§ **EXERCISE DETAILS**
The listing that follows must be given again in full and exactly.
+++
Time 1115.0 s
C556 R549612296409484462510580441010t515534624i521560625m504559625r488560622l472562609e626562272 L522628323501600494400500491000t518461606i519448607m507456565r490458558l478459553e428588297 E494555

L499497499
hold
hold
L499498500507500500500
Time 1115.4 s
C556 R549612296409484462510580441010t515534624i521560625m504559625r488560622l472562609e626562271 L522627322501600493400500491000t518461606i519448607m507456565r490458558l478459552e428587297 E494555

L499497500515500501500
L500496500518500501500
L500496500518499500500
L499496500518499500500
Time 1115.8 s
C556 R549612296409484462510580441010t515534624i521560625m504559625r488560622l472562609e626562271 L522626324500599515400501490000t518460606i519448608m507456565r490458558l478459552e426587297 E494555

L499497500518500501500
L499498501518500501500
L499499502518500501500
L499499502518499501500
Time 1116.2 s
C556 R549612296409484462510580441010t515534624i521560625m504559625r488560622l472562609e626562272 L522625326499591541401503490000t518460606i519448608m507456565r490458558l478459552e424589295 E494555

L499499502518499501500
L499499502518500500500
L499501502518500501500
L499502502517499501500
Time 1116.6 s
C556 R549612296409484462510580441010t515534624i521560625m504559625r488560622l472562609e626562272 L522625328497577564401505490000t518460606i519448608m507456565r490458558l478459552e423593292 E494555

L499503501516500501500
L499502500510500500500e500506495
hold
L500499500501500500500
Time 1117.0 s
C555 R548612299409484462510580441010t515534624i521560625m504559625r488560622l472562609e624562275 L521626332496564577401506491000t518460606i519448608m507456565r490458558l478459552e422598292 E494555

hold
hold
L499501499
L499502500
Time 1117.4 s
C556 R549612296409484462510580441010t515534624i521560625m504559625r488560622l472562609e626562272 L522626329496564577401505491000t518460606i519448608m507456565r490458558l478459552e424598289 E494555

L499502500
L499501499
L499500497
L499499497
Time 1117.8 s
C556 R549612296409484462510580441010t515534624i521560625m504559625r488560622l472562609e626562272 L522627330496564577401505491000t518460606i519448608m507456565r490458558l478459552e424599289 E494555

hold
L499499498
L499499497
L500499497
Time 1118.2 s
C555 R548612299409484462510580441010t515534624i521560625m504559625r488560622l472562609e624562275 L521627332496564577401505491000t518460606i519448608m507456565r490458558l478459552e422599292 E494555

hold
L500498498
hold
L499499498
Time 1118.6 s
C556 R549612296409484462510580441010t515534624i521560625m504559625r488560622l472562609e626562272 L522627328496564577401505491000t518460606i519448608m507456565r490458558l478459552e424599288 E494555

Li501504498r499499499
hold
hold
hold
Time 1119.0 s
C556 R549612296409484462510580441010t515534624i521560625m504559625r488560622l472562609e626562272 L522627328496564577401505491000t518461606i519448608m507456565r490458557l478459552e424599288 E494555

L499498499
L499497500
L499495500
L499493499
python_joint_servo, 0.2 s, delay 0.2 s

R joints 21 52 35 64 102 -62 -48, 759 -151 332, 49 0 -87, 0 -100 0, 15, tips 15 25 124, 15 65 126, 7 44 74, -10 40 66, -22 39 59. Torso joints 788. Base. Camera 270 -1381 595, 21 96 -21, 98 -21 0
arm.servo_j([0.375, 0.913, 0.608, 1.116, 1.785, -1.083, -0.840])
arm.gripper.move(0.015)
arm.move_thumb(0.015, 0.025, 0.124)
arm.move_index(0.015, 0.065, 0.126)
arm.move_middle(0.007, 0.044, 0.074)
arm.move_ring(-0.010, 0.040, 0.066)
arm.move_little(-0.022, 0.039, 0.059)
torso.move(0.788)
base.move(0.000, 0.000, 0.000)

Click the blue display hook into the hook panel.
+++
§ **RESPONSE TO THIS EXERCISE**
Time 1115.0 s
C556 R549612296409484462510580441010t515534624i521560625m504559625r488560622l472562609e626562272 L522628323501600494400500491000t518461606i519448607m507456565r490458558l478459553e428588297 E494555

L499497499
hold
hold
L499498500507500500500
Time 1115.4 s
C556 R549612296409484462510580441010t515534624i521560625m504559625r488560622l472562609e626562271 L522627322501600493400500491000t518461606i519448607m507456565r490458558l478459552e428587297 E494555

L499497500515500501500
L500496500518500501500
L500496500518499500500
L499496500518499500500
Time 1115.8 s
C556 R549612296409484462510580441010t515534624i521560625m504559625r488560622l472562609e626562271 L522626324500599515400501490000t518460606i519448608m507456565r490458558l478459552e426587297 E494555

L499497500518500501500
L499498501518500501500
L499499502518500501500
L499499502518499501500
Time 1116.2 s
C556 R549612296409484462510580441010t515534624i521560625m504559625r488560622l472562609e626562272 L522625326499591541401503490000t518460606i519448608m507456565r490458558l478459552e424589295 E494555

L499499502518499501500
L499499502518500500500
L499501502518500501500
L499502502517499501500
Time 1116.6 s
C556 R549612296409484462510580441010t515534624i521560625m504559625r488560622l472562609e626562272 L522625328497577564401505490000t518460606i519448608m507456565r490458558l478459552e423593292 E494555

L499503501516500501500
L499502500510500500500e500506495
hold
L500499500501500500500
Time 1117.0 s
C555 R548612299409484462510580441010t515534624i521560625m504559625r488560622l472562609e624562275 L521626332496564577401506491000t518460606i519448608m507456565r490458558l478459552e422598292 E494555

hold
hold
L499501499
L499502500
Time 1117.4 s
C556 R549612296409484462510580441010t515534624i521560625m504559625r488560622l472562609e626562272 L522626329496564577401505491000t518460606i519448608m507456565r490458558l478459552e424598289 E494555

L499502500
L499501499
L499500497
L499499497
Time 1117.8 s
C556 R549612296409484462510580441010t515534624i521560625m504559625r488560622l472562609e626562272 L522627330496564577401505491000t518460606i519448608m507456565r490458558l478459552e424599289 E494555

hold
L499499498
L499499497
L500499497
Time 1118.2 s
C555 R548612299409484462510580441010t515534624i521560625m504559625r488560622l472562609e624562275 L521627332496564577401505491000t518460606i519448608m507456565r490458558l478459552e422599292 E494555

hold
L500498498
hold
L499499498
Time 1118.6 s
C556 R549612296409484462510580441010t515534624i521560625m504559625r488560622l472562609e626562272 L522627328496564577401505491000t518460606i519448608m507456565r490458558l478459552e424599288 E494555

Li501504498r499499499
hold
hold
hold
Time 1119.0 s
C556 R549612296409484462510580441010t515534624i521560625m504559625r488560622l472562609e626562272 L522627328496564577401505491000t518461606i519448608m507456565r490458557l478459552e424599288 E494555

L499498499
L499497500
L499495500
L499493499
python_joint_servo, 0.2 s, delay 0.2 s

R joints 21 52 35 64 102 -62 -48, 759 -151 332, 49 0 -87, 0 -100 0, 15, tips 15 25 124, 15 65 126, 7 44 74, -10 40 66, -22 39 59. Torso joints 788. Base. Camera 270 -1381 595, 21 96 -21, 98 -21 0
arm.servo_j([0.375, 0.913, 0.608, 1.116, 1.785, -1.083, -0.840])
arm.gripper.move(0.015)
arm.move_thumb(0.015, 0.025, 0.124)
arm.move_index(0.015, 0.065, 0.126)
arm.move_middle(0.007, 0.044, 0.074)
arm.move_ring(-0.010, 0.040, 0.066)
arm.move_little(-0.022, 0.039, 0.059)
torso.move(0.788)
base.move(0.000, 0.000, 0.000)

Click the blue display hook into the hook panel.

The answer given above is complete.